What is LFS anyway?
ken at kenmoffat.uklinux.net
Mon May 10 04:07:27 PDT 2004
On Mon, 10 May 2004, Jon wrote:
> Joel Miller wrote:
> >As much as I always install a dhcp client on all the machines I build,
> if we stick dhcp
> >into the base LFS, whose instructions are to be followed in order and
> none are to be
> >skipped, what dhcp client will go into the book. Therein lies the
> problem as I see it. I >happen to use and like dhclient. Other people I
> know use dhcpcd. Yet others I know use a >program called pump which I
> have no knowledge of. The choise of client should be up to
> >the user. Is it enough that perhaps we point them to the dhcp section
> in BLFS?
> Why can there not be an option as to which to install? When reading
> from top to bottom, you can say "At this point you have a choice...".
> If someone can build LFS, then I am sure that they can follow the part
> where you skip section X.y.B and X.y.C if you did X.y.A
Yay! A chance to get lilo back into the book!

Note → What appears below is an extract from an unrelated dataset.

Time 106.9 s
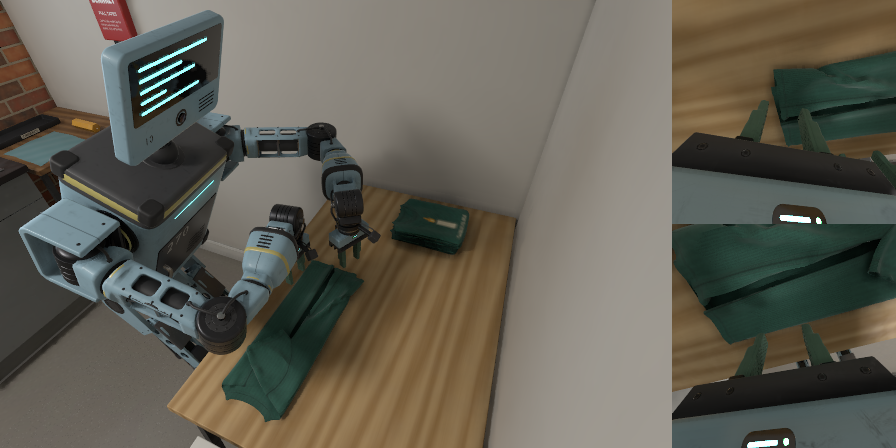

As I've said before,
I'm all in favour of (at a minimum) arch-specific bootloaders (grub,
yaboot, various lesser-used things) and of building the bootloader at
the end of the book, but recognising that people are building LFS on
other architectures adds more overhead for the editors.
The freedom to use or omit functionality, and to choose which competing
package to use, is a natural part of BLFS. We assume our users have
enough experience to work out what they need to do after LFS. If we're
going to start merging BLFS *packages* into LFS, things will get very
messy for the editors of both books. [Note: I'm not arguing against
moving inputrc and other configuration into LFS]
Notice that as the community grows, the number of LFS "product lines"
is growing towards the debian model. That isn't a problem, but it means
the expertise will be spread more narrowly. Adding *optional* things
into LFS is just going to make it harder to test a release.